Its resulting symptoms include high temperature, fever, vomiting, abdominal pain, sweating, inflammation of the spleen, headache, dizziness, lethargy, excessive sleeplessness, loss of libido in men, jaundice and anaemia. Diagnosis of malaria is complex and requires equipment such as microscopes or rapid diagnostic test. There is frequent over-diagnosis of malaria in many hospitals due to the historical tendency to treat all fevers with anti-malarials.

In addition, Dr. Nnenna Ezeigwe, the National Coordinator of National Malaria Elimination Programme, mentioned that there is large-scale under-diagnosis of malaria as many do not seek, or are unable to reach health care facilities. “The situation is worsened by the fact that symptoms of malaria are non-specific and many people with malaria also have other illness,” the doctor said further explaining that there is need for laboratory investigation on blood sample to detect the presence of the malaria parasite in the blood and also to determine if the disease is at an acute or chronic stage.

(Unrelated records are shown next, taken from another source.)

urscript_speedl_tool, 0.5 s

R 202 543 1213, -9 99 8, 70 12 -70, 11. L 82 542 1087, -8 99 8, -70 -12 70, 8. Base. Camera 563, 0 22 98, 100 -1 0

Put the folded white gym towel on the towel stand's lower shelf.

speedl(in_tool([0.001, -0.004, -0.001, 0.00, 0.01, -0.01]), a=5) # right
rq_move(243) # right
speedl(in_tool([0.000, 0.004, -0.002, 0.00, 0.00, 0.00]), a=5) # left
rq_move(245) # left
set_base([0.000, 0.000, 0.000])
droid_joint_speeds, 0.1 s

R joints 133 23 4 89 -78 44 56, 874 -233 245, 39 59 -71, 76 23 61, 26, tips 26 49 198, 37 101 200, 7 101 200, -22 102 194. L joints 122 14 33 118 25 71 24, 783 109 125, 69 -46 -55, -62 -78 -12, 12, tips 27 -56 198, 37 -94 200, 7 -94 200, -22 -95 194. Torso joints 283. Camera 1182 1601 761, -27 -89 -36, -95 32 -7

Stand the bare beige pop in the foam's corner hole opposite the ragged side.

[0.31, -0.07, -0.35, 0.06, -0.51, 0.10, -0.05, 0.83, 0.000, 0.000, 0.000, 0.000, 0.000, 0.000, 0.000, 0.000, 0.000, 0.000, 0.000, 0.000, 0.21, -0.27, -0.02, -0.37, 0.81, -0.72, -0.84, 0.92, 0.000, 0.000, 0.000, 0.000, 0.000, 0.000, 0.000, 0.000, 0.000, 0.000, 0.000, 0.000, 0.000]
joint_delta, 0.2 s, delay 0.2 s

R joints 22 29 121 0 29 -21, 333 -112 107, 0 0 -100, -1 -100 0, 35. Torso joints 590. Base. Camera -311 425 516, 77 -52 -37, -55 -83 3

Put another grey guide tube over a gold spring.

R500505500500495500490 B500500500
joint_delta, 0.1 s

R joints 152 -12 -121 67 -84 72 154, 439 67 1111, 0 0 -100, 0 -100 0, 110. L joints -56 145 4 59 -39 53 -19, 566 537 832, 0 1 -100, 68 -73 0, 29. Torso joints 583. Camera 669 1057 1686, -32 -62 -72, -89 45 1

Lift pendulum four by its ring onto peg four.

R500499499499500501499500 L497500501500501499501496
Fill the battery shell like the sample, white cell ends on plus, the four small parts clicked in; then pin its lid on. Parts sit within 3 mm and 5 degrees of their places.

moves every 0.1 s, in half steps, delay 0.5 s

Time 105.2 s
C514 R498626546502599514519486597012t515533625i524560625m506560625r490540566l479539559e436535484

She warned Nigerians on the use of malaria drugs based on assumption when presented with similar symptoms as such could eventually lead to the abuse of malaria drugs.

Treatment of malaria is not as easy as one would imagine. The parasites undergoes some changes in the liver before invasion of the blood. One tends to attack the parasites in the blood while ‎some parasites are still in the liver waiting to invade the blood. Therefore attacking the parasites in the blood alone does not necessarily put an end to the disease.

According to Pharmacist Fredrick Adedeji Oduwole, Treasurer of Pharmaceuticals Society of Nigeria, Lagos State branch, drug treatment option for malaria is based on whether the patient has acute, uncomplicated or severe malaria. WHO, he said, recommends that anti-malarial treatment for acute uncomplicated falciparum malaria in Nigeria is artemisinin-based combination therapy, ACT. “The ACT, remains the first line of treatment of malaria because of high level of treatment failures due to the growing resistance to limited number of anti malarial drugs available,” he said.